The article that the newspaper El País published last Sunday on a double page dedicated to Lanzarote was certainly not for a Pulitzer in journalism. For someone who already knows the reality of the island, it did not offer any new information, and ...
The article that the newspaper El País published last Sunday on a double page dedicated to Lanzarote was certainly not for a Pulitzer in journalism. For someone who already knows the reality of the island, it did not offer any new information, and probably the title and some personal assessments were a bit excessive, especially in an unfortunate reference to José Francisco Reyes' young daughter. However, the facts it reflected are unfortunately what there is and what there has been on the island for too many years.
Therefore, it is regrettable to see how many have torn their clothes this week in the face of a report that, ultimately, is nothing more than a sad reflection of the reality of Lanzarote. A reality that some continue to insist on not showing, under the crude pretext of their "love" for Lanzarote. And every time the dirty laundry comes to light, they are scandalized by appealing to the "damage" that is being done to the island with the publication of these articles.
Of course, the island does not fare well in that report. But the problem is not what is written, but what happens. And the fact is that no matter how much some insist on beating around the bush and trying to confuse society, the reality is what it is, and that is what is worrying. Those who have done and continue to do damage to this island are the politicians, businessmen and officials who have contributed to having a flawed and corrupt system, and not those who try to unmask it.

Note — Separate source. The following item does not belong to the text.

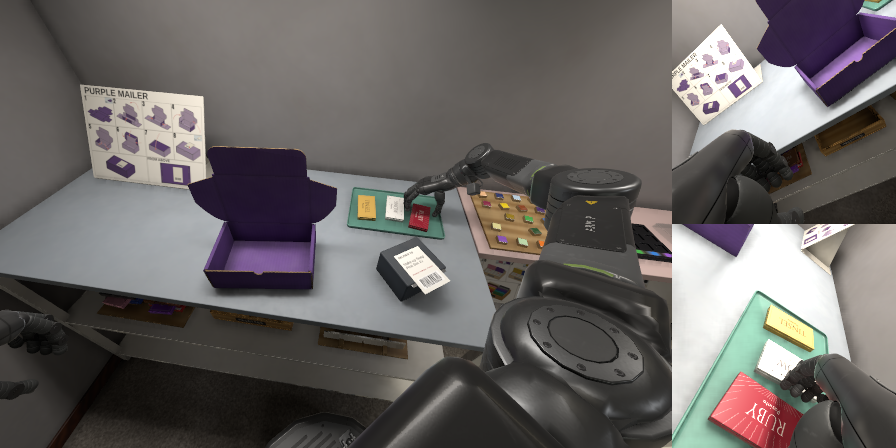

To love this island is not to hide the dirty laundry under the rug so that corruption can continue to run rampant, but to aspire to a future free of crime in the institutions, which allows Lanzarote to move forward and get out of the well in which politicians have put it in recent decades.
Some would like to be able to silence the media, and for citizens to be unaware of the reality, but fortunately the times of dictatorship were left behind years ago in Spain.
Parties like the PIL can decide not to answer calls from a media outlet like La Voz de Lanzarote and Radio Lanzarote, no matter how much they have public positions obliged to respond to citizens through the media, but they cannot stop either the investigations of the Justice or the work of criticism and denunciation of the media.
Marbella, Valencia, Baleares? In Spain, rivers of ink have been written with different corruption scandals, and precisely the strange thing is not that a national media outlet also sets its sights on Lanzarote, but that until now there has not been more talk about the situation on this island. Therefore, because they have not followed in detail the judicial day-to-day of Lanzarote, especially intense in the last two years, compiling everything that has happened in this time would give for much more than a double page in a national newspaper.
Can anyone imagine a citizen, a journalist or even a politician from Marbella, who is not Julián Muñoz, Roca or anyone from the clan of those affected and accused, questioning the reports that El País, El Mundo, ABC or La Razón dedicate to Operation "Malaya"? And why do we assume here that they do it as if it were something normal? As if the normal thing was to silence the reality of Lanzarote. As if the last two years had not existed, and it was still possible to continue with the fallacy that only little papers were missing.
The problem is that while in Marbella the citizens took to the streets to boo those responsible for the looting, in Lanzarote we put up with inadmissible resignation that two councilors who have admitted to having received bribes are applauded (literally), as happened when José Miguel Rodríguez and Ubaldo Becerra left prison and returned to the Arrecife plenary session to vote on a motion of censure. And of course, we see how many politicians continue to insist on making it seem that the corruption they know so well is just an "invention" that should not be talked about too much, lest citizens finally open their eyes one day.
Lanzarote, unfortunately, is like that. And although Dimas Martín should head a list of people declared persona non grata on the island, instead of that, we see how they present his children as the heirs of the Messiah, and they even allow themselves the luxury of coming to explain now how to save the public company that they strived to sink for years.
Curiously, the plan presented by Fabián Martín coincides too much with the one described by the UCO agents in the summary of the Unión case, following the conversations intercepted from the PIL leader. And in this case, for once, the PIL agrees with the UCO: effectively, they intend to sell Inalsa, or at least part of it, to a private company. However, many would have preferred that instead of explaining his plans for Inalsa, Fabián Martín clarified other aspects of the summary, such as the almost 10 million euros that, according to the investigation, his father accumulated in recent years. Will it also be the result of his deep love for Lanzarote?